Боец смущенно опустил винтовку: перед ним стоял обычный дед в домотканых штанах и рубахе. Самый обычный дед… если бы не глаза – удивительные, разные и сияющие каким-то необыкновенным светом.

– Извините, – Сергей смутился, – вы сзади подошли неожиданно, а я жду, когда немцы на меня двинутся, вот и…

– Ничего, сынок, я понимаю. – Дед присел возле одиночного окопа. – Что делать собрался, солдатик, вижу, не пироги печь ты сюда пришел.

– Наших прикрываю, они в ту сторону, – рука показала на межу между двух полей, – уходят.

– А ты, значит, здесь. И не страшно тебе?

– Врать не буду, страшно очень.

– Так что остался тогда? Окоп, смотрю, выкопал, убьют ведь.

– Может, и убьют, только нельзя мне уходить, ребята раненые все, не успеют до наших добраться.

– Интересный ты человек… – Дед присел и задумчиво посмотрел на солдата. – Боишься, но не уходишь. Страшно, но готовишься к бою. А это что?

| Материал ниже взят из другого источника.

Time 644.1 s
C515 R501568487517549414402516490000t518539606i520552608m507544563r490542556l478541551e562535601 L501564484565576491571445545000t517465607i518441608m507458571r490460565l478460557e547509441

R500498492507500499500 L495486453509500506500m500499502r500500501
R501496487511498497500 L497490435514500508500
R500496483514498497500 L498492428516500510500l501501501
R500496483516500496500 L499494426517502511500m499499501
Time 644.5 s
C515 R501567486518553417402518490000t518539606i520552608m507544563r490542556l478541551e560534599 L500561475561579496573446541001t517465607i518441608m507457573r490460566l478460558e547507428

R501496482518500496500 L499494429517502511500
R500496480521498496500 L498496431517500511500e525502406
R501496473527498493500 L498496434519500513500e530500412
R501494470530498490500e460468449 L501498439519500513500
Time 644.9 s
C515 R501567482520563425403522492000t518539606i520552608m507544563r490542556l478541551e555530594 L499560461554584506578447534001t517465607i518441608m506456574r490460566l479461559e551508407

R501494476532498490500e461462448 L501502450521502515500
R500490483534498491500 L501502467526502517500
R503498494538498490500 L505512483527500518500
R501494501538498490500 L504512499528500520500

– Это… – Сергей улыбнулся: – Вот, решил помочь полевым духам. Видите, поле рядом? Так я сорвал пару колосков, сделал им запас на зиму, маленький сноп, как положено по традиции. Вот только ленточки не было, бинта кусок оторвал и перевязал.

– И каких это полевых духов ты кормить собрался, мил человек? –       Старик с интересом посмотрел на бойца.

– А то вы не знаете, – хмыкнул солдат. – Известное дело каких: у нас в деревне мы с малолетства о них слышали. Вот, например, в каждой бане живет банник, ему всегда шаечку с веником оставляют попариться, за это он присматривает за людьми, угару не допускает. А если в поле – там главный Полевик, Полевой дед. Его дети и внуки – Межевички и Луговички – как маленькие человечки в одежде из травы. Луговичок смотрит за ростом трав, готовит их к сенокосу и цветению. Когда он бежит по лугу, видно, как трава шевелится, тропкой завивается, словно ветерок по полю гуляет. Межевечки охраняют границы полей, а сам Полевой дед…

– Знаю, знаю, – хмыкнул старик, – и сноп для него после жатвы оставляют.

– Вот я и оставил, – в ответ улыбнулся Сергей.

– Добрый ты, сынок, но измучен сильно, – разноцветные глаза смотрели, казалось, прямо в душу бойцу. – Многое ты уже повидал недоброго, но не очерствел, не сломался, устал только очень, отдохнуть тебе, нужно. Поспи, поспи…

Чарующий голос убаюкивал, Сергей почувствовал, как какая-то сила нежно, по-матерински ласково пытается закрыть ему глаза.

– Мне… нельзя, немцы…. Скоро…

– Спи, сынок, я покараулю, спи.

Перевязанная голова опустилась на бруствер. Убедившись, что боец уснул, дед встал и недобро сощурился в сторону появившейся вдалеке цепи:

– Ну, идите в гости, вражины, сейчас мы вас встретим, – и тихонько свистнул.

***

– Ганс, что мы здесь ищем? – Солдат повернулся в сторону друга, внимательно смотревшего на поле.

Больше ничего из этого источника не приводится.